1. M. A B est employé en tant que chauffeur au service de la propreté urbaine pour la commune de Valence depuis 2013. Le 28 juin 2018, il a été victime d'une chute dans les escaliers pendant son service, qui a été reconnue comme un accident imputable au service. Si, par la suite, le requérant a déclaré une rechute à compter du 24 septembre 2018, cette dernière n'a pas été reconnue comme imputable au service. M. B a en conséquence été placé en congé de maladie ordinaire jusqu'au 10 avril 2019. Suite aux arrêts de travail déposés par M. B après le 10 avril 2019, la collectivité a saisi le comité médical, qui a estimé que l'intéressé était inapte temporairement à une reprise de poste. Par un arrêté en date du 20 juin 2019, la commune a renouvelé le congé de maladie ordinaire du 11 avril 2019 au 23 septembre 2019. Le requérant ayant épuisé ses droits statutaires à congé de maladie ordinaire à compter du 23 septembre 2019, celui-ci a été placé en disponibilité d'office pour inaptitude physique à compter du 24 septembre 2019. De nouveau saisi, le comité médical a estimé, par un avis du 6 novembre 2019, que l'intéressé était inapte temporairement à toutes fonctions. Par un arrêté en date du 19 novembre 2019, M. B a été placé en disponibilité d'office pour raison de santé du 24 septembre 2019 au 23 décembre 2020. Dans la présente instance, M. B, qui sollicite l'intervention du tribunal afin de réintégrer son travail, doit être regardé comme demandant l'annulation de cet arrêté.
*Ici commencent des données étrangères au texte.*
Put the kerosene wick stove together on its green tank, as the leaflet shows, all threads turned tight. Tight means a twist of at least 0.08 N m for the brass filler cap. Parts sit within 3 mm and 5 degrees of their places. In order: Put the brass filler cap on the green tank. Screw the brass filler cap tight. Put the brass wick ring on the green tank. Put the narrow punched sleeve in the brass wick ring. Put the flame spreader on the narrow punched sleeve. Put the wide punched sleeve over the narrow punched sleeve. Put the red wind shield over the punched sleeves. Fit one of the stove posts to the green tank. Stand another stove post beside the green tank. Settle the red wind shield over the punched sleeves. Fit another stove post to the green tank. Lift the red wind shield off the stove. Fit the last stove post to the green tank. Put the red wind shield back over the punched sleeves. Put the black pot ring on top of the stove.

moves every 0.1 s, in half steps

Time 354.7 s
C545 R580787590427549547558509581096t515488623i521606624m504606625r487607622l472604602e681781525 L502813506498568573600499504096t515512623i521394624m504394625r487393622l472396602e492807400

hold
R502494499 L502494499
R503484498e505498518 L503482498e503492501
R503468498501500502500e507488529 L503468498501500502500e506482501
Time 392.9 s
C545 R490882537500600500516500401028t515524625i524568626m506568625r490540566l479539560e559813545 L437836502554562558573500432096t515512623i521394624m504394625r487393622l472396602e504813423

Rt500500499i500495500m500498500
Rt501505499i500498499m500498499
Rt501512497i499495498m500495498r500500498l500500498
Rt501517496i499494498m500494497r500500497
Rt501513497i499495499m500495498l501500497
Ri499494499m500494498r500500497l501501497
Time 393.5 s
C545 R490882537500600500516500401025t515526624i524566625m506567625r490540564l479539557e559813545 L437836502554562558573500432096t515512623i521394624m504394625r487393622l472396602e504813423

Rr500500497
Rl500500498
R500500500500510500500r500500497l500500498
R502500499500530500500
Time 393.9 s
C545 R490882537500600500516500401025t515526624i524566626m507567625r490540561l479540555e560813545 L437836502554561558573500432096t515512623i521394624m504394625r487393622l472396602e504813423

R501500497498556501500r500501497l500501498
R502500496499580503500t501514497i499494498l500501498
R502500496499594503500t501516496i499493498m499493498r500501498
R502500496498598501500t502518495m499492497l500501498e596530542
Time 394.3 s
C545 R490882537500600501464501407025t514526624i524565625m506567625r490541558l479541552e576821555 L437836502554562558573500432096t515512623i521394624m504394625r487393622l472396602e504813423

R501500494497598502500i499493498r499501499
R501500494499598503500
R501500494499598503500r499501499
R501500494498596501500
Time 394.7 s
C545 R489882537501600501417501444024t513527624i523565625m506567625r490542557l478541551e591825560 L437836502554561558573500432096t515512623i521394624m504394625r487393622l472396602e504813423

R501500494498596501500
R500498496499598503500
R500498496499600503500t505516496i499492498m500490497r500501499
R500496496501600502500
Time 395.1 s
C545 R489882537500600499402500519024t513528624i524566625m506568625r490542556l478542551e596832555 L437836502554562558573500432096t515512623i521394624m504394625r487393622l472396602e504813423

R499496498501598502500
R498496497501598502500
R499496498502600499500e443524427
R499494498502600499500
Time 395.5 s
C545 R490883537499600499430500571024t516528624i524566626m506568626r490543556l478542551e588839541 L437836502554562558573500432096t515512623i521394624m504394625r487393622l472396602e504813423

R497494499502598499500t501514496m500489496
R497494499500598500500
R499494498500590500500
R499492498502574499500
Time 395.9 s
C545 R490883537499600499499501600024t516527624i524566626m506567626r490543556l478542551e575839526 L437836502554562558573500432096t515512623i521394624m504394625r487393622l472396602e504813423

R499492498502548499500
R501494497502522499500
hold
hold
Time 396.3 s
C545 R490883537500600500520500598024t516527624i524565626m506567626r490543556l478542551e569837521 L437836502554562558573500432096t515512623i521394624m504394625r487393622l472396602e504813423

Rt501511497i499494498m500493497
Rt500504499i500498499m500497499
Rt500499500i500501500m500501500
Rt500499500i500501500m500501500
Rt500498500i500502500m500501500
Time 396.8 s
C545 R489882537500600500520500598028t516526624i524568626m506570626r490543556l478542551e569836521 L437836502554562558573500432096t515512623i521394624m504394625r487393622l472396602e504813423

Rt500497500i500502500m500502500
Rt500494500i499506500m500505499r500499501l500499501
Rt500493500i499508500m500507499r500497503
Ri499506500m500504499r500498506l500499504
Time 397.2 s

2. Aux termes de l'article R.411-1 du code de justice administrative : " La juridiction est saisie par requête. La requête indique les noms et domicile des parties. Elle contient l'exposé des faits et moyens, ainsi que l'énoncé des conclusions soumises au juge. L'auteur d'une requête ne contenant l'exposé d'aucun moyen ne peut la régulariser par le dépôt d'un mémoire exposant un ou plusieurs moyens que jusqu'à l'expiration du délai de recours. "

3. En l'espèce, la requête de M. B ne contient l'exposé d'aucun fait ni d'aucun moyen. Elle ne satisfait donc pas aux prescriptions précitées et doit donc être déclarée irrecevable, et rejetée pour ce motif.

DECIDE :

Article 1er : la requête de M. B est rejetée.

Article 2 : Le présent jugement sera notifié à M. A B et à la commune de Valence.

Délibéré après l'audience du 5 juillet 2022, à laquelle siégeaient :

M. Vial-Pailler, président,

M. d'Argenson, premier conseiller,

Mme Fourcade, première conseillère.

Rendu public par mise à disposition au greffe le 19 juillet 2022.

Le rapporteur,

P.-H. D'ARGENSON

Le président,

C. VIAL-PAILLERLe greffier,

G. MORAND

La République mande et ordonne au préfet de la Drôme en ce qui le concerne ou à tous huissiers à ce requis en ce qui concerne les voies de droit commun, contre les parties privées, de pourvoir à l'exécution de la présente décision.